2025 AIChE Annual Meeting

(345b) Accelerating the Computational Design of Biosynthetic Pathways with Machine Learning

Authors

Zhuofu Ni, Northwestern University
Kevin Shebek, Northwestern University
Linda Broadbelt, Northwestern University
Keith Tyo, Northwestern University
Computationally aided synthesis-planning (CASP) tools within biology aim to leverage the inherent substrate promiscuity of enzymes to design novel biosynthetic routes to valuable small-molecules, which may include commodity chemicals, biofuels, or even therapeutics. A common strategy amongst many CASP tools is to use reaction templates to recursively enumerate all possible enzymatic transformations that may arise from a given precursor, and then to traverse the resulting reaction network for plausible pathways. While this approach is comprehensive, it can often result in many false positive reaction predications due to the broad permissiveness of many reaction templates. To mitigate this and accurately predict the feasibility of novel enzymatic reactions, we introduce DORA-XGB, a gradient-boosted classifier that integrates into our group’s CASP tool, DORAnet, to score newly generated reactions and consequently, prioritize feasible pathways. We curated a high-quality dataset to train DORA-XGB by first extracting known enzymatic reactions from public databases and then filtering these reactions for their thermodynamic feasibility. While positive reactions can easily be extracted from publicly available databases, however, negative reactions are rarely published. To circumvent this lack of failed reactions, we synthetically generated negative data by considering “alternate reaction centers” on known substrates.
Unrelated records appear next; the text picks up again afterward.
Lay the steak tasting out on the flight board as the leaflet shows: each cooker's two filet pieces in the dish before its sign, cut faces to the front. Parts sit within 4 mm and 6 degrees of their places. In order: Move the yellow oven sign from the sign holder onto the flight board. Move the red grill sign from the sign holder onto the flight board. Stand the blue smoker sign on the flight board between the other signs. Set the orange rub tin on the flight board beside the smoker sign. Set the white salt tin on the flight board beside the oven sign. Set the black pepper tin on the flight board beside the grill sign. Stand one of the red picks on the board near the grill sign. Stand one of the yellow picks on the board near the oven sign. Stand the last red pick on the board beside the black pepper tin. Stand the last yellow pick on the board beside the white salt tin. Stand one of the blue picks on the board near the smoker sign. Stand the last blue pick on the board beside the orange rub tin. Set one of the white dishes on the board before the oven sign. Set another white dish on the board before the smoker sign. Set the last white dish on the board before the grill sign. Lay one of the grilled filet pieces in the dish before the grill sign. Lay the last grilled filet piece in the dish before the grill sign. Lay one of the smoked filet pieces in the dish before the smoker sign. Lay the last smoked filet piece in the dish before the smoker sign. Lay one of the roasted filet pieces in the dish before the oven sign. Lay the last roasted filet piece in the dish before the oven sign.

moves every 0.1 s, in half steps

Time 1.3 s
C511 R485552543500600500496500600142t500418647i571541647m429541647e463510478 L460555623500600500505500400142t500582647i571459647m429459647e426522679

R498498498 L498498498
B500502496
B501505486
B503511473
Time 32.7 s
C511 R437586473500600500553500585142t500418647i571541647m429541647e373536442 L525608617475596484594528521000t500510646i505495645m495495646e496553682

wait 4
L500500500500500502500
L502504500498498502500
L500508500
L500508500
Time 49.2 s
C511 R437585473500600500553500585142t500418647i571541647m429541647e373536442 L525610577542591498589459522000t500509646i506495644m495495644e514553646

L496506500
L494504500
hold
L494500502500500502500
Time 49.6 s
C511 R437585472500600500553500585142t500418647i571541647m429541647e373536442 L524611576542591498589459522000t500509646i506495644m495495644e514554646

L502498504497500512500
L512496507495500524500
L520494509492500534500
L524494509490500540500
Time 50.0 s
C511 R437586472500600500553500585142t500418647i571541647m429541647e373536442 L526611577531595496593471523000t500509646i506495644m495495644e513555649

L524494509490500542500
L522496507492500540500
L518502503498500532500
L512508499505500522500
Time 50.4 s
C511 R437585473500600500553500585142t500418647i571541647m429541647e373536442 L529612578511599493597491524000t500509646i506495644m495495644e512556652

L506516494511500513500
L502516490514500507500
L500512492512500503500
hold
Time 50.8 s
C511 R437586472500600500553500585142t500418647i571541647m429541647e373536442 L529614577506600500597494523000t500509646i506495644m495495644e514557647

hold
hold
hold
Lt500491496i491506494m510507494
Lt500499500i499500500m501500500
These are chemical moieties within a substrate that despite being identical to the reaction center known to undergo catalysis, remain uncatalyzed in a given enzymatic reaction. With this “alternate reaction center” hypothesis, we strategically inferred negative reactions from known, positive ones, and used the ensuing dataset to train DORA-XGB. Within various case studies, our model is found able to successfully recover newly published enzymatic reactions and accelerates pathway design by ranking reactions and consequently, pathways by their feasibility.